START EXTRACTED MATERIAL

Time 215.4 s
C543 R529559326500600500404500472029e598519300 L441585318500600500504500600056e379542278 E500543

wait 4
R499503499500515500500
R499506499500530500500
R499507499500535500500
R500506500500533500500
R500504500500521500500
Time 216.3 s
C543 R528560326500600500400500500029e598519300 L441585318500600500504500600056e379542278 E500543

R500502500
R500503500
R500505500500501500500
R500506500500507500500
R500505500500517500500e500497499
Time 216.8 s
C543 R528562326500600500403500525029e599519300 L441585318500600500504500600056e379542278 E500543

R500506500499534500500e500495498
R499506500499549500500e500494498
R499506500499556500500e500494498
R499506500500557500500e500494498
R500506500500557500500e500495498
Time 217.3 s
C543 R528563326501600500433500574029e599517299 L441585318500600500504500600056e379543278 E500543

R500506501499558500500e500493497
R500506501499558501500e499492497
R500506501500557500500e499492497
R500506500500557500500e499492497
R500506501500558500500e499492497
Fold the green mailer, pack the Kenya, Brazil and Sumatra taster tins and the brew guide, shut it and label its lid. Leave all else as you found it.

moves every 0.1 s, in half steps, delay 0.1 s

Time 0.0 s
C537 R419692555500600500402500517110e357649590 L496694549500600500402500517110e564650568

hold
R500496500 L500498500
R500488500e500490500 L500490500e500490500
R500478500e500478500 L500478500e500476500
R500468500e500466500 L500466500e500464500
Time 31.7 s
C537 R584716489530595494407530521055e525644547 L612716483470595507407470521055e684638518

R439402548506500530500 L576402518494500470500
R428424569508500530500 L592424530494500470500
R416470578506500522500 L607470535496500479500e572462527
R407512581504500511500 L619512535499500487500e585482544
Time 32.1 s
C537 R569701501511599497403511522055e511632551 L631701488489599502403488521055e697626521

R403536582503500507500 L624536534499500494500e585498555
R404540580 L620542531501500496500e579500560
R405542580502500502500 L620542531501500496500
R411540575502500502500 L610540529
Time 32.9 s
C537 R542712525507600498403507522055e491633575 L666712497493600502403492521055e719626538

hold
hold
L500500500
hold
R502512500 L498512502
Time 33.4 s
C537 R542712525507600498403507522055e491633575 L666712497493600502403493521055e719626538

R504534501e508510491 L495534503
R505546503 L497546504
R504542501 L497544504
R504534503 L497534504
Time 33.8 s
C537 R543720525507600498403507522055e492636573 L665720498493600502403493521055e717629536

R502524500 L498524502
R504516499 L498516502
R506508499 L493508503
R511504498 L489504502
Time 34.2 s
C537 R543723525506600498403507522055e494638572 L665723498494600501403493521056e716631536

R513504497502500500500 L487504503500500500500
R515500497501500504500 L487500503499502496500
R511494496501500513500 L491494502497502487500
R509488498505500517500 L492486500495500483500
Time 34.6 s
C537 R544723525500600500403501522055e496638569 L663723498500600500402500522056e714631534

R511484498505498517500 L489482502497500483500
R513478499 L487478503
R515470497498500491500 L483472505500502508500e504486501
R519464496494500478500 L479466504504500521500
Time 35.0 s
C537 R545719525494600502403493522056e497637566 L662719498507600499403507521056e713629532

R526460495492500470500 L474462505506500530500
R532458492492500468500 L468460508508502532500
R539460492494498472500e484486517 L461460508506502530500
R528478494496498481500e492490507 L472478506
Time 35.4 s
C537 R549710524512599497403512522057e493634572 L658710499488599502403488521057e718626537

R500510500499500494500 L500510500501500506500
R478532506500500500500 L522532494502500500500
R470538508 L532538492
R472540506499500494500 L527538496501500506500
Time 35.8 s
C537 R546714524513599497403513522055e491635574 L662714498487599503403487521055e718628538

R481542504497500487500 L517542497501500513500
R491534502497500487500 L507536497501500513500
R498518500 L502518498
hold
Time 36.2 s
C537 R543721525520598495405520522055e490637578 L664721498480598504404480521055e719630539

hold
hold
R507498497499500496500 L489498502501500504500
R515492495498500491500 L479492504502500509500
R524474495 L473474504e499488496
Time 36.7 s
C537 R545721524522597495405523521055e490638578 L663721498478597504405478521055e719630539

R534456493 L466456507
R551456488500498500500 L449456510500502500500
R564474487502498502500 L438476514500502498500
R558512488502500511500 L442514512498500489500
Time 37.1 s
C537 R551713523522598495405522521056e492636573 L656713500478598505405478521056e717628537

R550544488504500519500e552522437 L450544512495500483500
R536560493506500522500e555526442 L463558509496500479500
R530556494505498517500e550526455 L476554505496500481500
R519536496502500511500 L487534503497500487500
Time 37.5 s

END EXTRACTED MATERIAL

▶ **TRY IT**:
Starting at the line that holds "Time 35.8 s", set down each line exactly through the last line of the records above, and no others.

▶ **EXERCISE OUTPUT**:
Time 35.8 s
C537 R546714524513599497403513522055e491635574 L662714498487599503403487521055e718628538

R481542504497500487500 L517542497501500513500
R491534502497500487500 L507536497501500513500
R498518500 L502518498
hold
Time 36.2 s
C537 R543721525520598495405520522055e490637578 L664721498480598504404480521055e719630539

hold
hold
R507498497499500496500 L489498502501500504500
R515492495498500491500 L479492504502500509500
R524474495 L473474504e499488496
Time 36.7 s
C537 R545721524522597495405523521055e490638578 L663721498478597504405478521055e719630539

R534456493 L466456507
R551456488500498500500 L449456510500502500500
R564474487502498502500 L438476514500502498500
R558512488502500511500 L442514512498500489500
Time 37.1 s
C537 R551713523522598495405522521056e492636573 L656713500478598505405478521056e717628537

R550544488504500519500e552522437 L450544512495500483500
R536560493506500522500e555526442 L463558509496500479500
R530556494505498517500e550526455 L476554505496500481500
R519536496502500511500 L487534503497500487500
Time 37.5 s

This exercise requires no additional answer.